吾爱,我也希望我有魔法,轻而易举就能改变我们各自的困境。但你我都不过是区区血rou之躯。
詹姆斯的未婚妻叫莉莉,红发绿眼,第一眼就让莱姆斯心生亲切。
她对他说的第一句话是,“你和你丈夫怎么认识的?”
丈夫?
莱姆斯愣了一下,匆忙解释。只能否认不是婚姻关系,可是要说是朋友,又说不出是怎么认识的。如果对话的另一方是他,他也会心生怀疑,尴尬得难以言喻。
他们四个人自驾去牛津近郊的博lun海姆宫游玩,满山葱翠。但他映象最深的是途中起风,刮掉了他的信差帽。假发的发际线最不像,生怕被别人看出来。但莉莉只是跑上前去,捡起他的帽子还给他。
多说一句,“你的发质真好。”
莱姆斯出尽一身冷汗。
回程lun敦的路上西里斯模糊地对他说一句, “一个家里,我们两个人应该也有各自分工,你说是不是。”
只是闲谈一样的一句话,莱姆斯以为自己听错,追问一句。西里斯将头扭到一边,不肯再讲。
突然想到什么,他问,“你有小名吗。”
“西里。”黑发年轻人看他眼神,控制不住笑,“想叫就叫。”
“那西……”
“莱米。”
他的脸一定红了,火烧火燎,连自己都感觉得到,“我牙酸。

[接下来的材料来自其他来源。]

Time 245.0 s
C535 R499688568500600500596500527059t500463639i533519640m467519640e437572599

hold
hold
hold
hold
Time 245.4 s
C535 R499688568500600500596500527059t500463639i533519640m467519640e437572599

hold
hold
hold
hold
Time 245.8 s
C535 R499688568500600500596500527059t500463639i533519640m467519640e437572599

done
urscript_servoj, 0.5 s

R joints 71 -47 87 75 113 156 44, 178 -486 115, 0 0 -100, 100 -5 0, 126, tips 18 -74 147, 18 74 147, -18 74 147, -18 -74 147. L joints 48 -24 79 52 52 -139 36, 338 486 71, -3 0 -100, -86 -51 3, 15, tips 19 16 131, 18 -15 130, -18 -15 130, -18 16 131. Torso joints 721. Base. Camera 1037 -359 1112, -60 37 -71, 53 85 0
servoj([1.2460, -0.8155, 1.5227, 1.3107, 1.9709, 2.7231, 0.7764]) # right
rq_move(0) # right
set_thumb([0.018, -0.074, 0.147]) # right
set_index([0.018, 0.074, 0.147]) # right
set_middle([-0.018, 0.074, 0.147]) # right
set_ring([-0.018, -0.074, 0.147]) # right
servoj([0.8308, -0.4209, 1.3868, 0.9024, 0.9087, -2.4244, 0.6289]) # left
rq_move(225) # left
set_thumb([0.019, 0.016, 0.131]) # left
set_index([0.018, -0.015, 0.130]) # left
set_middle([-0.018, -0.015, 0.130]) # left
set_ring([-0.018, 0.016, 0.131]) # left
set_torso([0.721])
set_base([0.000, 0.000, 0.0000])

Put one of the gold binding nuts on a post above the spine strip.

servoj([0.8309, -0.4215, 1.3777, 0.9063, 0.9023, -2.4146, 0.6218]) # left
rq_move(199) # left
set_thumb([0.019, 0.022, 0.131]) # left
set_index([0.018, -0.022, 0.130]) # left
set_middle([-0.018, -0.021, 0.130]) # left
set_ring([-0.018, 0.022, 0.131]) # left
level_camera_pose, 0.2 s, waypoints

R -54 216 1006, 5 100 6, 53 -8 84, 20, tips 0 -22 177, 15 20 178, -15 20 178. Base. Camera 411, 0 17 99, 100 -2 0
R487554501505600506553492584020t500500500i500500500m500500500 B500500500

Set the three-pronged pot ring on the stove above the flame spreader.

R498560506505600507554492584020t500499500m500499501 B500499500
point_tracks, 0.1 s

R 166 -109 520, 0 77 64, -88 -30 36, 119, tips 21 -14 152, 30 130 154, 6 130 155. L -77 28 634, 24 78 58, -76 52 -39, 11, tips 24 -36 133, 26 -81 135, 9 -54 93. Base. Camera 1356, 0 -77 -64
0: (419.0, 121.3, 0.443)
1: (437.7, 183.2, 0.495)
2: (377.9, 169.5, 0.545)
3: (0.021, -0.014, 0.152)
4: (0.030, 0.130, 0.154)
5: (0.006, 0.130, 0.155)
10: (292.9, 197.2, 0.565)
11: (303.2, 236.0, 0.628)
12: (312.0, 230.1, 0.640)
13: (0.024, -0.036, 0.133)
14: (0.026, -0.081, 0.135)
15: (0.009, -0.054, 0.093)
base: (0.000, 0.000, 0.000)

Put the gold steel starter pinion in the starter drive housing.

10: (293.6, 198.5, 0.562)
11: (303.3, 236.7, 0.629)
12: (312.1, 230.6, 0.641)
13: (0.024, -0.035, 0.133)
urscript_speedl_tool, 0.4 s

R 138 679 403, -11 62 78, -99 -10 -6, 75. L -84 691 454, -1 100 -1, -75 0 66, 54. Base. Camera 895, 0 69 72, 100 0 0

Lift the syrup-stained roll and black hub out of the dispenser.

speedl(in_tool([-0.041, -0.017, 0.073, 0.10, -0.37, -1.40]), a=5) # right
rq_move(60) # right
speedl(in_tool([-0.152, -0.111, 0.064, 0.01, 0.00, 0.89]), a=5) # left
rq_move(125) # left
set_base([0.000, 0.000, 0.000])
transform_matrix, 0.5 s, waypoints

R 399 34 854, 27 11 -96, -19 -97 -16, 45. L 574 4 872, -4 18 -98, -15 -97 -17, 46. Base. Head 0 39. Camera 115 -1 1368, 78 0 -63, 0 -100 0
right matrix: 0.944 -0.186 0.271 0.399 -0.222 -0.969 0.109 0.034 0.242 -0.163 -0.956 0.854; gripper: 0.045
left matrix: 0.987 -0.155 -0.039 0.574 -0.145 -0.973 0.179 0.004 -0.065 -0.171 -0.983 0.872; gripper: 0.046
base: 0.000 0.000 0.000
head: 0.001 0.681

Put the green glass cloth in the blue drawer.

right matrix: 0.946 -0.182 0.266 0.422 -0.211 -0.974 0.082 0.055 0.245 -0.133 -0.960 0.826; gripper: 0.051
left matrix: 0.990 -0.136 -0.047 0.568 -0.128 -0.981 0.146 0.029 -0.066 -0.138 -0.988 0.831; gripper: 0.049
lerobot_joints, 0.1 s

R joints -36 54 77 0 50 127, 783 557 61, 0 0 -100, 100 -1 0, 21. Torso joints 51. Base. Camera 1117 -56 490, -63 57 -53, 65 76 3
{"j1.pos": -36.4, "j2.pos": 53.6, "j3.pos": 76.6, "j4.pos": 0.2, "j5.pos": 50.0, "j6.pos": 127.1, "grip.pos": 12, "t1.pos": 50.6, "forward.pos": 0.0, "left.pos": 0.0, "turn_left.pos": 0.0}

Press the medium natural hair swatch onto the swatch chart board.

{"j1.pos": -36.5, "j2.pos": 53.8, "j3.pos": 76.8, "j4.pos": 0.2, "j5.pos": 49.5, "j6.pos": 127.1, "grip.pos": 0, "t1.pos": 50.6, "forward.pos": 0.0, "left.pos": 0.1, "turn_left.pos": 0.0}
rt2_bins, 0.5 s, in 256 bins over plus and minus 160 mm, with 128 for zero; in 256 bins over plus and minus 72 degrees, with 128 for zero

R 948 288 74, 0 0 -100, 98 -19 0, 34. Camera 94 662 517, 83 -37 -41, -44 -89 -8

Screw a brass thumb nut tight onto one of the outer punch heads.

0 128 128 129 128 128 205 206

”
“你那牙是假的,不会酸。”
如斯甜蜜,可是不能长久。其实他早就已经料到。
就算被感情蒙蔽头脑,但莱姆斯不傻,不至于看不清西里斯是怎样一个人。
他当然不是坏人,只是不够有担当。
从牛津周末短途旅行回来之后,他们关系中最漫长而痛苦的阶段开始了。